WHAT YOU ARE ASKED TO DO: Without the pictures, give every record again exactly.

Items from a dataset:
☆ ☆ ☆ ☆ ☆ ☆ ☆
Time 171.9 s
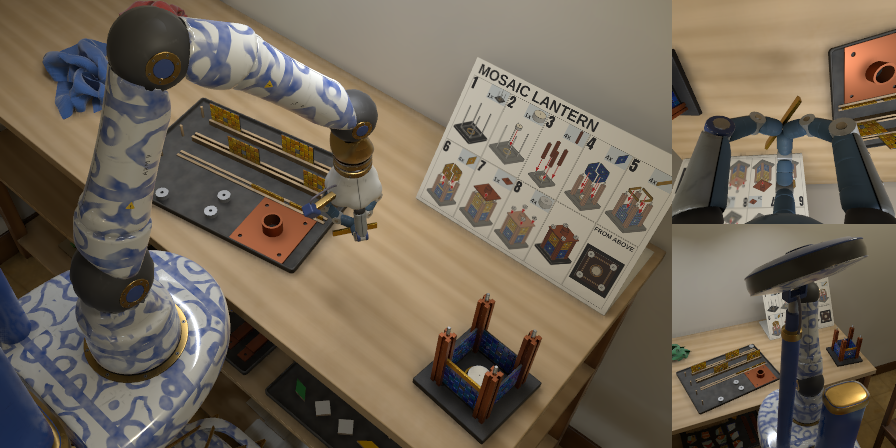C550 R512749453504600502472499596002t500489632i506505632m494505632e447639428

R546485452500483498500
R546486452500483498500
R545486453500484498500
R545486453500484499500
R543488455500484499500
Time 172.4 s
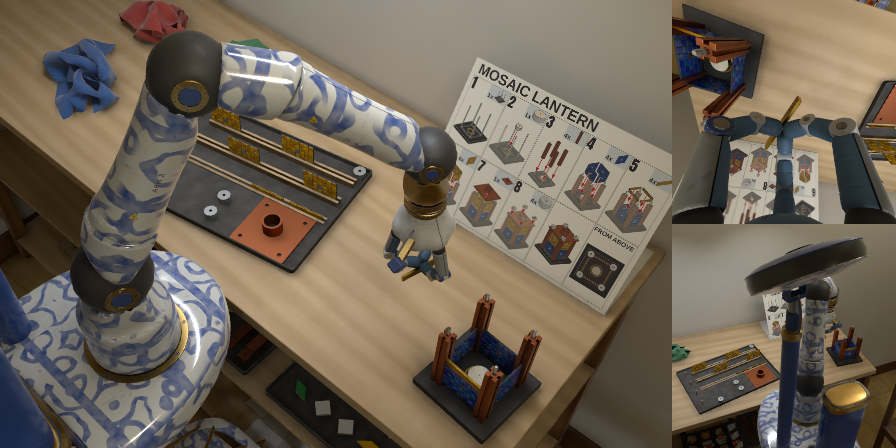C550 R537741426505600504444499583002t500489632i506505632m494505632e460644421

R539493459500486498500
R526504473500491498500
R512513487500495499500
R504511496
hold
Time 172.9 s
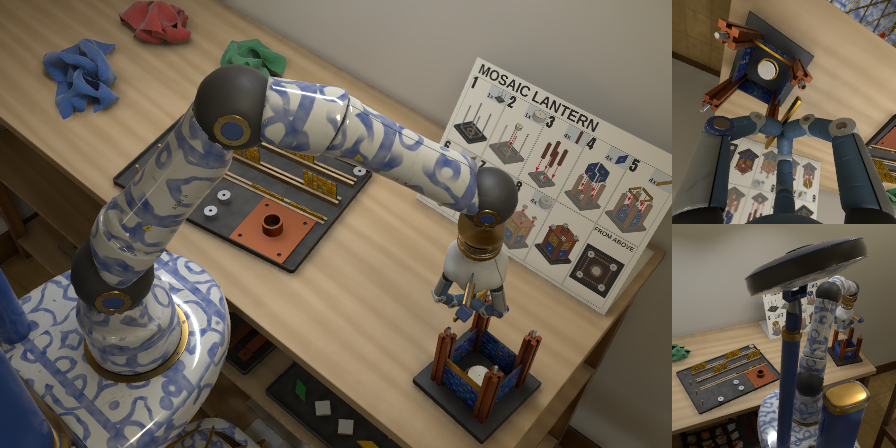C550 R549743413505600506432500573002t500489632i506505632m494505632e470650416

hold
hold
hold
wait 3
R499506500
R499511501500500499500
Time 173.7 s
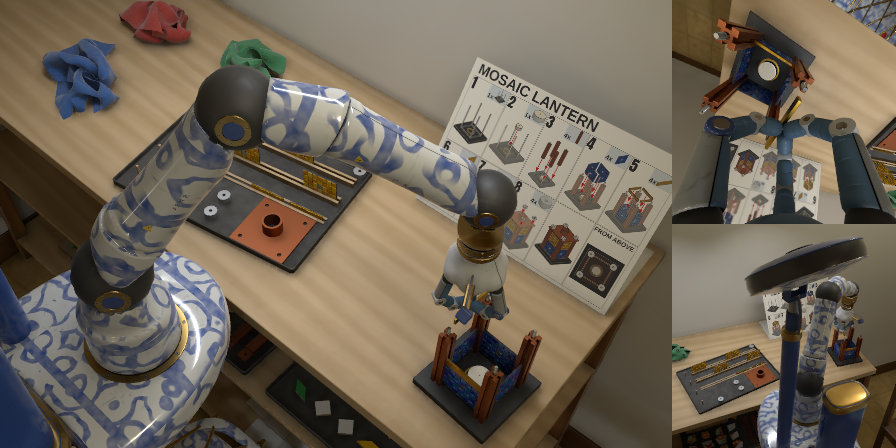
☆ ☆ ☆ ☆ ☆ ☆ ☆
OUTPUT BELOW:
Time 171.9 s
C550 R512749453504600502472499596002t500489632i506505632m494505632e447639428

R546485452500483498500
R546486452500483498500
R545486453500484498500
R545486453500484499500
R543488455500484499500
Time 172.4 s
C550 R537741426505600504444499583002t500489632i506505632m494505632e460644421

R539493459500486498500
R526504473500491498500
R512513487500495499500
R504511496
hold
Time 172.9 s
C550 R549743413505600506432500573002t500489632i506505632m494505632e470650416

hold
hold
hold
wait 3
R499506500
R499511501500500499500
Time 173.7 s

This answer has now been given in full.